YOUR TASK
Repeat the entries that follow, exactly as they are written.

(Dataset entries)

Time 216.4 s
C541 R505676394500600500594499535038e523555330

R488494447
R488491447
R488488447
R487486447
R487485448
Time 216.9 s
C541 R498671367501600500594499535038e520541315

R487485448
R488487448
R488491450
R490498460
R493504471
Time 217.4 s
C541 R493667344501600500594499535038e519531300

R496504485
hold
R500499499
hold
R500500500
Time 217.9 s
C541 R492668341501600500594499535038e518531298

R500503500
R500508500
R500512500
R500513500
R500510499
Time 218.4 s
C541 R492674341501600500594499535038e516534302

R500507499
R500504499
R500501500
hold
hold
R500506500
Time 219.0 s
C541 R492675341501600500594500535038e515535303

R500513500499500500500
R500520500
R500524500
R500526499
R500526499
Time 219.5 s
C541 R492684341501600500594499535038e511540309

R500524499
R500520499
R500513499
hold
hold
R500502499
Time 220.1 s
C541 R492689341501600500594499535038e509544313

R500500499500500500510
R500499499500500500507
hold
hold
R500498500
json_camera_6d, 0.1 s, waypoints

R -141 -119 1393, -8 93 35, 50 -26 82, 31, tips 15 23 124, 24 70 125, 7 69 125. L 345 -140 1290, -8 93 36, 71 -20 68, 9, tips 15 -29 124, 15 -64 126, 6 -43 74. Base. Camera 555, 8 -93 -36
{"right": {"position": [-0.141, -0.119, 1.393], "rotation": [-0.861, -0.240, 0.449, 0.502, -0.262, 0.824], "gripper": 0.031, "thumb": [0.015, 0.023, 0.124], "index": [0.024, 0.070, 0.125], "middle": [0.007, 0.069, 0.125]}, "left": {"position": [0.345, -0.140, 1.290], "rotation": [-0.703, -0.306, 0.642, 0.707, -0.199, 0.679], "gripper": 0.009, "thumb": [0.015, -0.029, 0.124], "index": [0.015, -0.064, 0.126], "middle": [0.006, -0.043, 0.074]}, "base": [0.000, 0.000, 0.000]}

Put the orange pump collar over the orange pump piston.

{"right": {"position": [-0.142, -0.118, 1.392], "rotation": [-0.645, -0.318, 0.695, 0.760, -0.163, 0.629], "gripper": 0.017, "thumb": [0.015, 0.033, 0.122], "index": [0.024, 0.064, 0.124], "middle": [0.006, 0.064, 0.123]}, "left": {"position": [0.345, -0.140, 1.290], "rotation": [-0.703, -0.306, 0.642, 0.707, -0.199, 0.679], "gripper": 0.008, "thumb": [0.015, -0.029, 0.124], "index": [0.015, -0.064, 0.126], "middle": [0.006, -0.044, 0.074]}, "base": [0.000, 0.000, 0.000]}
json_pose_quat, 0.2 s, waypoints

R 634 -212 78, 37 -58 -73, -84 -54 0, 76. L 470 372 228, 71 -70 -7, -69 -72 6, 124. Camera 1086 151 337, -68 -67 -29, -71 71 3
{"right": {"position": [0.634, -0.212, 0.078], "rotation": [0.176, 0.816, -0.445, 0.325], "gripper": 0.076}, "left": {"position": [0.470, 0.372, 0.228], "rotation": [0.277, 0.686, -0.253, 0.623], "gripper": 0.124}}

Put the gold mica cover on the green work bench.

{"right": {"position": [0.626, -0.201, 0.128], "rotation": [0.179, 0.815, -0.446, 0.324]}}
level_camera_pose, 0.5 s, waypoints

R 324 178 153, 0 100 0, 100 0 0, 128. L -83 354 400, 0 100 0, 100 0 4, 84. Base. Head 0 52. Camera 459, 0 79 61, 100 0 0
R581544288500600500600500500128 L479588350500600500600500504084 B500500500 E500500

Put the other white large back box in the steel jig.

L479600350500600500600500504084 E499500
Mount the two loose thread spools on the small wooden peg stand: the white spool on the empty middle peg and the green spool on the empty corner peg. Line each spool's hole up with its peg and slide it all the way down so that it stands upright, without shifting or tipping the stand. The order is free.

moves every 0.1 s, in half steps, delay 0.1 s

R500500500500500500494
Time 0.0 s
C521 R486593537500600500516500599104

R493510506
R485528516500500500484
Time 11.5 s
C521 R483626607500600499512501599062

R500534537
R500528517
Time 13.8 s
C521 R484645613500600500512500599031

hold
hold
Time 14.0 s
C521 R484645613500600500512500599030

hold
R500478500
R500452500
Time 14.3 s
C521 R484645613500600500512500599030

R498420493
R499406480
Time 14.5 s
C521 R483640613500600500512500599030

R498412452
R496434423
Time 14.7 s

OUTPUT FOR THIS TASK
Time 216.4 s
C541 R505676394500600500594499535038e523555330

R488494447
R488491447
R488488447
R487486447
R487485448
Time 216.9 s
C541 R498671367501600500594499535038e520541315

R487485448
R488487448
R488491450
R490498460
R493504471
Time 217.4 s
C541 R493667344501600500594499535038e519531300

R496504485
hold
R500499499
hold
R500500500
Time 217.9 s
C541 R492668341501600500594499535038e518531298

R500503500
R500508500
R500512500
R500513500
R500510499
Time 218.4 s
C541 R492674341501600500594499535038e516534302

R500507499
R500504499
R500501500
hold
hold
R500506500
Time 219.0 s
C541 R492675341501600500594500535038e515535303

R500513500499500500500
R500520500
R500524500
R500526499
R500526499
Time 219.5 s
C541 R492684341501600500594499535038e511540309

R500524499
R500520499
R500513499
hold
hold
R500502499
Time 220.1 s
C541 R492689341501600500594499535038e509544313

R500500499500500500510
R500499499500500500507
hold
hold
R500498500
json_camera_6d, 0.1 s, waypoints

R -141 -119 1393, -8 93 35, 50 -26 82, 31, tips 15 23 124, 24 70 125, 7 69 125. L 345 -140 1290, -8 93 36, 71 -20 68, 9, tips 15 -29 124, 15 -64 126, 6 -43 74. Base. Camera 555, 8 -93 -36
{"right": {"position": [-0.141, -0.119, 1.393], "rotation": [-0.861, -0.240, 0.449, 0.502, -0.262, 0.824], "gripper": 0.031, "thumb": [0.015, 0.023, 0.124], "index": [0.024, 0.070, 0.125], "middle": [0.007, 0.069, 0.125]}, "left": {"position": [0.345, -0.140, 1.290], "rotation": [-0.703, -0.306, 0.642, 0.707, -0.199, 0.679], "gripper": 0.009, "thumb": [0.015, -0.029, 0.124], "index": [0.015, -0.064, 0.126], "middle": [0.006, -0.043, 0.074]}, "base": [0.000, 0.000, 0.000]}

Put the orange pump collar over the orange pump piston.

{"right": {"position": [-0.142, -0.118, 1.392], "rotation": [-0.645, -0.318, 0.695, 0.760, -0.163, 0.629], "gripper": 0.017, "thumb": [0.015, 0.033, 0.122], "index": [0.024, 0.064, 0.124], "middle": [0.006, 0.064, 0.123]}, "left": {"position": [0.345, -0.140, 1.290], "rotation": [-0.703, -0.306, 0.642, 0.707, -0.199, 0.679], "gripper": 0.008, "thumb": [0.015, -0.029, 0.124], "index": [0.015, -0.064, 0.126], "middle": [0.006, -0.044, 0.074]}, "base": [0.000, 0.000, 0.000]}
json_pose_quat, 0.2 s, waypoints

R 634 -212 78, 37 -58 -73, -84 -54 0, 76. L 470 372 228, 71 -70 -7, -69 -72 6, 124. Camera 1086 151 337, -68 -67 -29, -71 71 3
{"right": {"position": [0.634, -0.212, 0.078], "rotation": [0.176, 0.816, -0.445, 0.325], "gripper": 0.076}, "left": {"position": [0.470, 0.372, 0.228], "rotation": [0.277, 0.686, -0.253, 0.623], "gripper": 0.124}}

Put the gold mica cover on the green work bench.

{"right": {"position": [0.626, -0.201, 0.128], "rotation": [0.179, 0.815, -0.446, 0.324]}}
level_camera_pose, 0.5 s, waypoints

R 324 178 153, 0 100 0, 100 0 0, 128. L -83 354 400, 0 100 0, 100 0 4, 84. Base. Head 0 52. Camera 459, 0 79 61, 100 0 0
R581544288500600500600500500128 L479588350500600500600500504084 B500500500 E500500

Put the other white large back box in the steel jig.

L479600350500600500600500504084 E499500
Mount the two loose thread spools on the small wooden peg stand: the white spool on the empty middle peg and the green spool on the empty corner peg. Line each spool's hole up with its peg and slide it all the way down so that it stands upright, without shifting or tipping the stand. The order is free.

moves every 0.1 s, in half steps, delay 0.1 s

R500500500500500500494
Time 0.0 s
C521 R486593537500600500516500599104

R493510506
R485528516500500500484
Time 11.5 s
C521 R483626607500600499512501599062

R500534537
R500528517
Time 13.8 s
C521 R484645613500600500512500599031

hold
hold
Time 14.0 s
C521 R484645613500600500512500599030

hold
R500478500
R500452500
Time 14.3 s
C521 R484645613500600500512500599030

R498420493
R499406480
Time 14.5 s
C521 R483640613500600500512500599030

R498412452
R496434423
Time 14.7 s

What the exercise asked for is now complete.